The Faculty of Music's graduate program in Sound Recording is getting set to enter a new era with the construction of the new music building, being built over the next year and incorporating some of the most sophisticated recording facilities in the world. Students of the program won't have to wait, however, to be taught by one of the top producers in the world since Martha de Francisco has joined the Music faculty. A veteran recording engineer, De Francisco was one of the pioneers of digital recording in Europe during the 1980s and has helped classical stars like Jessye Norman, Sir Neville Mariner, Alfred Brendel and the members of the Beaux Arts Trio sound great for years. Before coming to McGill, she was working as an independent producer for labels that include Deutsche Grammophon, Decca, EMI and Philips Classics, and is regarded as one of the leading classical music producers of her generation.

And while one might think of record production and sound engineering as a field dominated by long-haired men and rock-and-rollers manqué, many of the audio engineers coming out McGill's program are women, and they are racking up impressive awards and appointments.

Theresa Leonard, MMus'92, for example, was recently named president of the prestigious New York-based Audio Engineering Society (AES), the only international, professional society devoted exclusively to audio technology, and is the Director of Audio for Music and Sound at the Banff Centre in Alberta. Marie Desmarteau, a second-year graduate student in the Sound Recording program, was also elected Chair of the Student Delegate Assembly of AES.

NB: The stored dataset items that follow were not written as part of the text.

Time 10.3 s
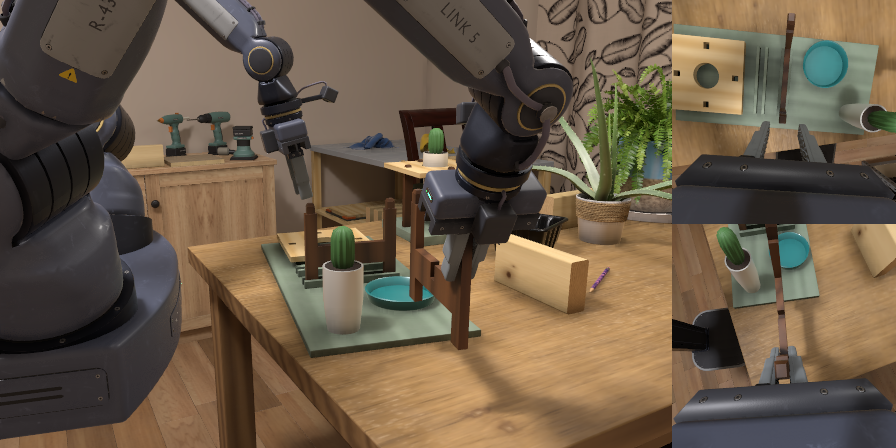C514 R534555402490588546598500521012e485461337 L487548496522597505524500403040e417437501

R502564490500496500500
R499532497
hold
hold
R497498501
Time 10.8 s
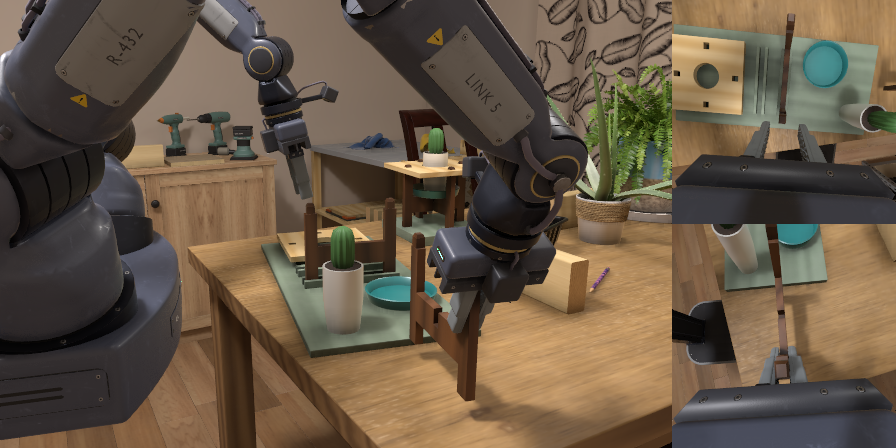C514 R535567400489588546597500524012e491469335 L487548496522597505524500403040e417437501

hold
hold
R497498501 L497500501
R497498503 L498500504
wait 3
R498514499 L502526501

More sound success came from April Cech, also a second-year graduate student, who won the AES Student Recording Competition in the surround sound "Pop" category. Cech also won a OTEC scholarship from Mix, the top trade magazine for sound professionals. The award was announced in October at the TEC Awards ceremony in New York, along with prizes for sound production in television, film, and live and recorded music that went to success stories like Peter Gabriel, Sheryl Crow, PBS's Austin City Limits, and the second Lord of the Rings instalment, The Two Towers.

A Talent for Translation


Caption follows
Jane Brierley.
Tim Brierley

Jane Brierley, MA'82, recently cemented her reputation as one of Canada's finest literary translators by nabbing her second Governor General's Literary Award for English translation for Memoirs of a Less Traveled Road: A Historian's Life, the translation of historian Marcel Trudel's Mémoire d'un autre siècle.

Brierley moved to France in the early '60s for a three-year stay with her husband, John, a McGill law professor then completing his doctorate at the University of Paris. Armed with her "Westmount High School French," Brierley soon discovered that Parisians weren't at all hesitant about tutoring her.

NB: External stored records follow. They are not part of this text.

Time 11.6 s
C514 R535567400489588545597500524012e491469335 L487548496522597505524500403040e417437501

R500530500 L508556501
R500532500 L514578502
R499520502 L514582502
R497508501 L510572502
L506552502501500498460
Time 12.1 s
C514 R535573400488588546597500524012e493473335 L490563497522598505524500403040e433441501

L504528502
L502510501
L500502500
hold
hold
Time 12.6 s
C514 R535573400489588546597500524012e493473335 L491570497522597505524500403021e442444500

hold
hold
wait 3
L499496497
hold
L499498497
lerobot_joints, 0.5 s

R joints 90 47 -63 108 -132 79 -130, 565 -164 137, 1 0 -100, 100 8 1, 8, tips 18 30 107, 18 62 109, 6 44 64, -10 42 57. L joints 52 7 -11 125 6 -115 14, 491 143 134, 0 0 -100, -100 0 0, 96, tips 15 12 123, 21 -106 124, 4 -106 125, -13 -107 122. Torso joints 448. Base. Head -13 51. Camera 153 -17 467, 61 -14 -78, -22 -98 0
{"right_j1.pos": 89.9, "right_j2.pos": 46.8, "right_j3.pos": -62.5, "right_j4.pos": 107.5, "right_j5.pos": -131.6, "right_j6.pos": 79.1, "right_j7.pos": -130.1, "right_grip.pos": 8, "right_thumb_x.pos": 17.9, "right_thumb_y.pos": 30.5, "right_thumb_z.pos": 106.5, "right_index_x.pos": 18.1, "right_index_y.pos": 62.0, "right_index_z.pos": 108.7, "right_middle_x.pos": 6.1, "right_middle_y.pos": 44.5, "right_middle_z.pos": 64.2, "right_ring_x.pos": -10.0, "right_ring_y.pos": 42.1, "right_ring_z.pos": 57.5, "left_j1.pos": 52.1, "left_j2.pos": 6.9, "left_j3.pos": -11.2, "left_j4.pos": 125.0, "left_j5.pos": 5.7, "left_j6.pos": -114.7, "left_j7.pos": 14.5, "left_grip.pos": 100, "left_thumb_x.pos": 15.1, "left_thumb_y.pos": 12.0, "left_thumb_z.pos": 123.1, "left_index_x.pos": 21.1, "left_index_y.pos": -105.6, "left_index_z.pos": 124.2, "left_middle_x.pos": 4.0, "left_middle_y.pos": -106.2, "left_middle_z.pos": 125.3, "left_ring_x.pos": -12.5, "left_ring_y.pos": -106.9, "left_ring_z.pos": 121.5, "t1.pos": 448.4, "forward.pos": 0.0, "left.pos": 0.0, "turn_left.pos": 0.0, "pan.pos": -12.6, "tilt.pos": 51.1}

"They all corrected my French over there. Here, people are almost too polite, but in France they don't let you get away with making a mistake." Brierley found work at a Paris ad agency and immersed herself in the country's culture and literature. It was then that she first mused about becoming a literary translator. "I was reading a great deal of French literature and the thought struck me, 'Wouldn't it be great if people could read this in English.' This is the impulse that drives [translators]. We come across something exciting and we want to perform it for English readers the way a musician is drawn to certain compositions and wants to perform them for an audience."

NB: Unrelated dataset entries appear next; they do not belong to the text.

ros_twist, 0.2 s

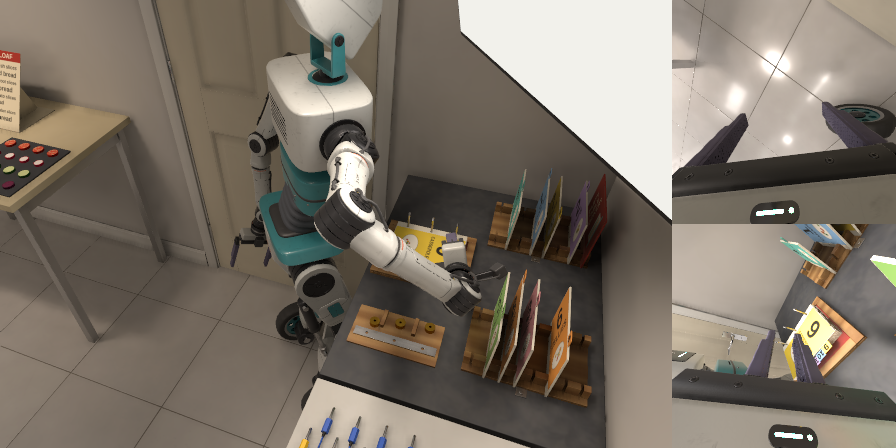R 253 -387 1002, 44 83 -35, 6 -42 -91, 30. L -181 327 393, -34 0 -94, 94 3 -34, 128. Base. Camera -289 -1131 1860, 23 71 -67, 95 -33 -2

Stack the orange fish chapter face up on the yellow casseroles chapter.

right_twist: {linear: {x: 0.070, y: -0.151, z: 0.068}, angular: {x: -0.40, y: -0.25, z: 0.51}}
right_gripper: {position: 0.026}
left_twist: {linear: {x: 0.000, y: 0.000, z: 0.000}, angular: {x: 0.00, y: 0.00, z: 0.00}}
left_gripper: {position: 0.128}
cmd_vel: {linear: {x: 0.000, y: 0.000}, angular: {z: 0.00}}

Returning to Canada, she decided to hone her skills by doing a master's degree at McGill that focused on translating 19th-century Quebec novelist Philippe-Joseph Aubert de Gaspé's memoirs into English.

Brierley, who has won the prestigious Governor General's Award before - in 1990 for her translation of Aubert de Gaspé's Yellow-Wolf & Other Tales of the Saint Lawrence - isn't the only McGill graduate to win in recent years. Patricia Claxton, BA'51, a finalist this year for Gil Courtemanche's A Sunday at the Pool in Kigali, has won the prize twice, and Nigel Spencer, BA'66, earned the award last year for his translation of Marie-Claire Blais's novel, Thunder and Light.